It consists of a tall upright frame (approx 4m high) from which is suspended a heavy triangular blade (approx 40kg). The blade is hauled to the top of the frame on a stout cord and held in place while the victim has his/her head placed in a restraining bar. The cord is released and the heavy blade falls a distance of 2.3m, severing the neck. (Heights and weights are the French standards.)
Guillotinelike devices (gibbets) existed and were used for executions in Britain before the French Revolution but the French developed the machine further and became the first nation to use it as a standard execution method. On April 25 1792 highwayman Nicolas J. Pelletier became the first person executed by guillotine.
It takes its name from Joseph-Ignace Guillotin, a French doctor, on whose suggestion it was introduced. The basis for his recommendation is believed to have been his perception that it was a humane form of execution, contrasting with methods such as hanging (often resulting in a long agony) or beheading with an ax (the executioner could miss the neck). There is some debate over this as some authorities believe that the victim can remain conscious for up to 30 seconds after decapitation.
The guillotine was the newest method of execution at the time, considered more humane than the previous methods. Before the guillotine, an executioner used a sword or axe. Sometimes it took repeated blows to completely sever the head. The family of the victim or the victim itself would sometimes pay the executioner to ensure that the blade was sharp in order for a quick and relatively painless death.
The guillotine was the only legal execution method in France until the death penalty's abolishment in 1981, apart from certain crimes against the security of the state. The last execution took place on September 10, 1977.
In France, executions by guillotine were also regarded as a public entertainment that attracted great crowds of spectators.

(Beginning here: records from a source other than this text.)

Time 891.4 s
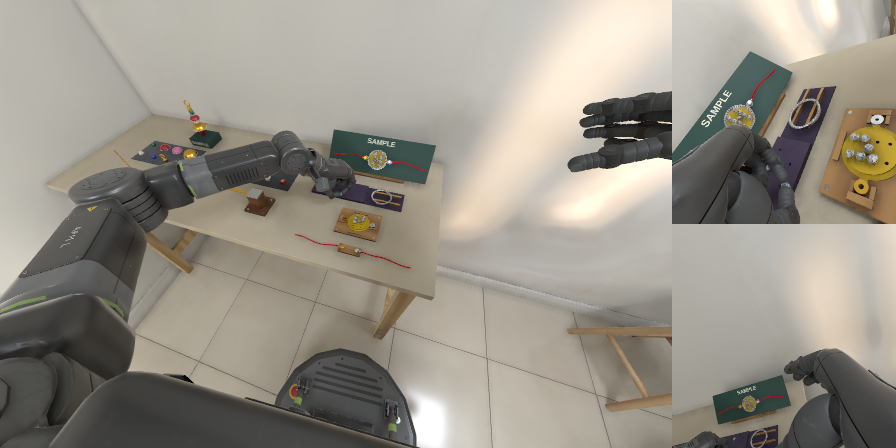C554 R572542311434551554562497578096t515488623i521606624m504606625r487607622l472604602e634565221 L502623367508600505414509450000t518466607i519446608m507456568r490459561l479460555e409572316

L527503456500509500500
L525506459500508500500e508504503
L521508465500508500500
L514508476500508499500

The last public execution was of Eugene Weidmann, who was convicted for six murders. It took place on September 10, 1939 at 4:32 in the afternoon outside the prison Saint Pierre rue Georges Clémenceau 5 at Versailles, which is now the Palais de Justice. The scandalous behaviour of some of the onlookers on this occasion caused the authorities to decide that executions in the future were to take place in the prison courtyard.

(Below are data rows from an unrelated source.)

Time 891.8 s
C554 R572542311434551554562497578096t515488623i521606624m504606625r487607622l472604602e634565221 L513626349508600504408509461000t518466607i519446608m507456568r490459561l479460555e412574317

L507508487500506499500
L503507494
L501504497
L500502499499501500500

From Napoleonic times, the guillotine was used in many places in Germany. The Nazis employed it extensively: twenty guillotines were in use in Germany and (from 1938) in Austria. As many as 20,000 people may have been executed; for an example see White Rose.
The guillotine was not, however, a French invention—although Guillotin is often named as its inventor, it had a history as a farm implement used for killing poultry in Germany, England, and Persia before being introduced as a method of capital punishment.
There is some conflict as to how the word guillotine should be pronounced. The word entered English from French in 1793, and since then authorities on pronunciation have debated, not whether guillotine should be pronounced GIL-uh-TEEN or GEE-yuh-TEEN, but whether it should be pronounced with a stress on the third syllable (GIL-uh-TEEN) or on the first.
Since, for several decades, stressing of the word's first syllable has held sway over stressing of the third, one question remains: is it the long-established GIL-uh-TEEN or the recently popular GEE-yuh-TEEN which should be said? Pronunciation pronunciator Charles Harrington Elster, in his Big Book of Beastly Mispronunciations, calls GEE-yuh-TEEN "a pseudo-French affectation". He continues: "Careful speakers are expected to help hold the line on this one—on pain of beheading!"
Of course, it isn't crucial to heed Elster's highly biased, prescriptive advice.